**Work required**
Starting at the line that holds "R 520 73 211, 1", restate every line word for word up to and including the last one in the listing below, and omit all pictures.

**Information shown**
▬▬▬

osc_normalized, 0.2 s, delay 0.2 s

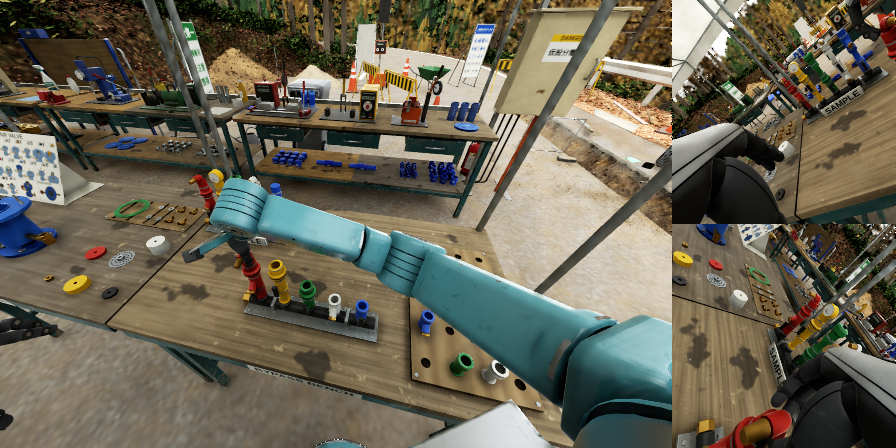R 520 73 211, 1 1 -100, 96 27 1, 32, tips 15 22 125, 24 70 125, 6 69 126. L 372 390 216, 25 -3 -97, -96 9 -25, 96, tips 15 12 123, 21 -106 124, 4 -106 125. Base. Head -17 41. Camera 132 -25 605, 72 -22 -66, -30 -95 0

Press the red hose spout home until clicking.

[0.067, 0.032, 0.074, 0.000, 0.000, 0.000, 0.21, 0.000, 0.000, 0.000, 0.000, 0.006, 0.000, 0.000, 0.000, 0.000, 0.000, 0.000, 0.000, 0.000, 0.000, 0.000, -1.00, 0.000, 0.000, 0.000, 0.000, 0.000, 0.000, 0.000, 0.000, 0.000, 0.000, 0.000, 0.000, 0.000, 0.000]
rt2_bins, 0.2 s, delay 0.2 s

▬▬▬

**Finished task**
R 520 73 211, 1 1 -100, 96 27 1, 32, tips 15 22 125, 24 70 125, 6 69 126. L 372 390 216, 25 -3 -97, -96 9 -25, 96, tips 15 12 123, 21 -106 124, 4 -106 125. Base. Head -17 41. Camera 132 -25 605, 72 -22 -66, -30 -95 0

Press the red hose spout home until clicking.

[0.067, 0.032, 0.074, 0.000, 0.000, 0.000, 0.21, 0.000, 0.000, 0.000, 0.000, 0.006, 0.000, 0.000, 0.000, 0.000, 0.000, 0.000, 0.000, 0.000, 0.000, 0.000, -1.00, 0.000, 0.000, 0.000, 0.000, 0.000, 0.000, 0.000, 0.000, 0.000, 0.000, 0.000, 0.000, 0.000, 0.000]
rt2_bins, 0.2 s, delay 0.2 s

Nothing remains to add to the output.